Employer health mandate upheld (UPDATED)
on Jul 11, 2013 at 5:28 pm
UPDATED Friday 12:15 p.m. Lawyers for Liberty University have announced that they will seek to take the case back to the Supreme Court. Their press release is here.
Giving the Obama administration a major new legal victory for the often-besieged federal health care law, the Fourth Circuit Court ruled on Thursday that Congress had clear authority to impose the requirement that larger employers provide adequate health insurance for their workers or pay a financial penalty to the government. This was the first major ruling on the employer mandate’s constitutionality since the Supreme Court last year upheld a different mandate in the 2010 law, requiring individuals to obtain health coverage or pay a penalty.
The Circuit Court’s decision in favor of the employer mandate came just nine days after the federal government put off for a year, until January 1, 2015, that requirement, which applies to employers with more than 50 employees. If such employers do not have coverage by the deadline, they face penalties of up to $2,000 for each employee.
The new ruling came in the case of Liberty University v. Lew (Treasury Secretary), in Circuit docket 10-2347. The Supreme Court had sent the case back to the Fourth Circuit to rule on constitutional challenges that the Justices did not decide when they ruled on major parts of the health care law a year ago. The Supreme Court decision said nothing about the validity of the employer mandate.
Even though the Supreme Court had upheld the individual mandate under Congress’s taxing power, five of the Justices declared that Congress did not have the authority to pass that part of the law under its Commerce Clause powers. The Fourth Circuit, however, based its decision in favor of the employer mandate directly on the lawmakers’ sweeping power to regulate commercial activity among the states.
Business firms are engaged in commerce, the Circuit Court said, and so the employer mandate did not create economic activity in order for the government to regulate it. That was the argument that the five Justices used in their rejection of the Commerce Clause defense of the individual mandate.
The Circuit Court declared: “The employer mandate is no monster” — a word that four Justices had used last year to describe the individual mandate. Rather, the Circuit Court said, the employer mandate “is simply another example of Congress’s longstanding authority to regulate employee compensation offered and paid for by employers in interstate commerce….All employers are, by their very nature, engaged in economic activity.”

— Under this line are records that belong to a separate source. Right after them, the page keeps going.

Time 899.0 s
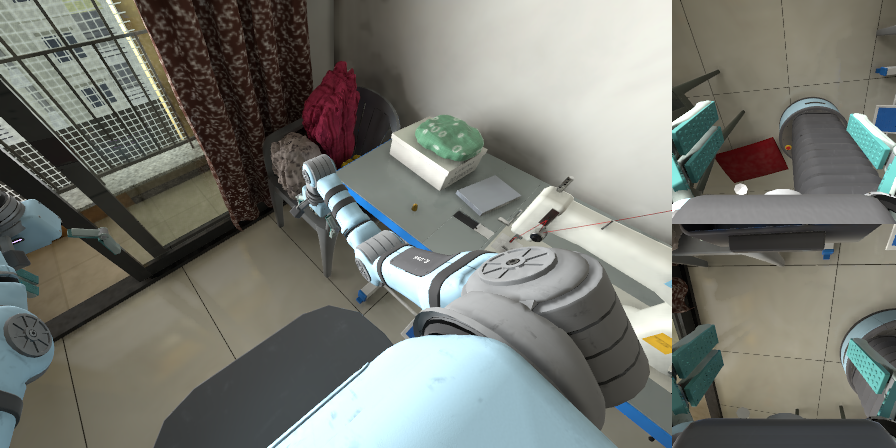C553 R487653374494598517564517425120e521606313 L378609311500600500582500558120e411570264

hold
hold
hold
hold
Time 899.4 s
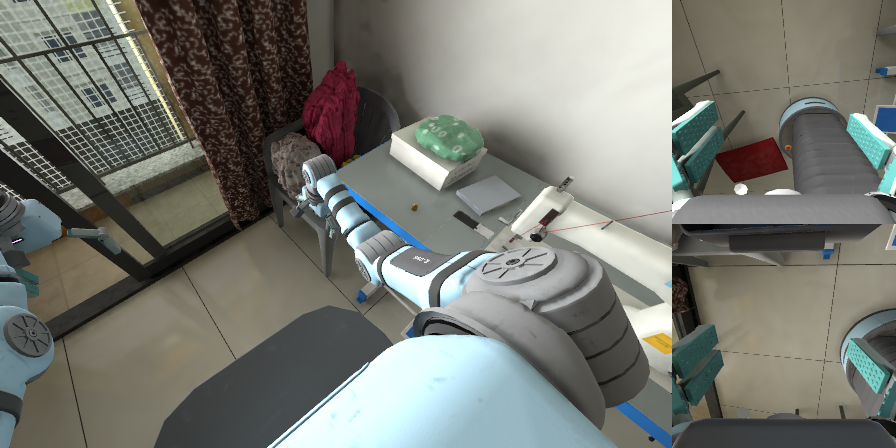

In addition, the Circuit Court said, the employer mandate does not require firms’ management to buy an unwanted product. They can self-insure instead of buying coverage elsewhere, and many do, the opinion noted.
The decision went on to say that the financial penalty that employers who fail to provide health insurance for their workers is, like the financial penalty for individuals who fail to obtain insurance for themselves, a form of tax that is constitutional. For that part of its ruling, the panel relied upon reasoning the Supreme Court had used last year regarding the penalty on individuals.
In the concluding parts of the Fourth Circuit decision, it rejected claims by Liberty University that both the individual and employer mandates violate the First Amendment religious freedom rights of the university and of its workers who object to being required to have health insurance. Those claims also were based upon a federal law, the Religious Freedom Restoration Act. The mandates do not impose a significant burden on the challengers’ religious views, the panel declared.
And it rejected an argument that, because the mandates have some exceptions, their application to Liberty University and its employees discriminates against them.
The Circuit Court treated as a belated claim, and thus did not rule on it, a challenge by Liberty University and its employees to federal regulations that require employers — with some exceptions — to provide birth control services and birth-preventive services, including abortion, as part of their health plans for their workers. The challengers did not mention that, the court said, in their first appeal to the Circuit Court, or in their appeal to the Supreme Court. When the Supreme Court sent this case back to the Fourth Circuit for further review, the panel said, the Justices did not mention this issue at all.
The Circuit Court’s fifty-two-page opinion was written jointly by Circuit Judges Diana Gribbon Motz, Andre M. Davis, and James A. Wynn, Jr. Liberty University and its employees have the option of asking the full Circuit Court to reconsider the case en banc, and the separate option of seeking review again at the Supreme Court.